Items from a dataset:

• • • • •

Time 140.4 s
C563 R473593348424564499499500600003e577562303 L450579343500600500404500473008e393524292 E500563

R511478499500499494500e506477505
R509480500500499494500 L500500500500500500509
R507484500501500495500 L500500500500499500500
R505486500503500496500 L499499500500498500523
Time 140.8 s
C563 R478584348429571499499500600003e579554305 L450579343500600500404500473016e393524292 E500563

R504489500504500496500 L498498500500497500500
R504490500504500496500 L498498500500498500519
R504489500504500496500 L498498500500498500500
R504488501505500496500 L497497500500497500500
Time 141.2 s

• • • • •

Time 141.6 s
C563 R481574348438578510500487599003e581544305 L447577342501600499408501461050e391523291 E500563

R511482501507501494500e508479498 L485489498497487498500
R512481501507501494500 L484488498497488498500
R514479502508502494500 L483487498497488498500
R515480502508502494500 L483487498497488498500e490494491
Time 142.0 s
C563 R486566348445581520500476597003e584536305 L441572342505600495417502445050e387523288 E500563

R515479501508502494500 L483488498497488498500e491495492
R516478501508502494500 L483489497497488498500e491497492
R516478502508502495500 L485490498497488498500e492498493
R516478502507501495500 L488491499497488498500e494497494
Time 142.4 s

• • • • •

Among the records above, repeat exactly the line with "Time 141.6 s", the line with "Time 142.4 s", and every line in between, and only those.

Time 141.6 s
C563 R481574348438578510500487599003e581544305 L447577342501600499408501461050e391523291 E500563

R511482501507501494500e508479498 L485489498497487498500
R512481501507501494500 L484488498497488498500
R514479502508502494500 L483487498497488498500
R515480502508502494500 L483487498497488498500e490494491
Time 142.0 s
C563 R486566348445581520500476597003e584536305 L441572342505600495417502445050e387523288 E500563

R515479501508502494500 L483488498497488498500e491495492
R516478501508502494500 L483489497497488498500e491497492
R516478502508502495500 L485490498497488498500e492498493
R516478502507501495500 L488491499497488498500e494497494
Time 142.4 s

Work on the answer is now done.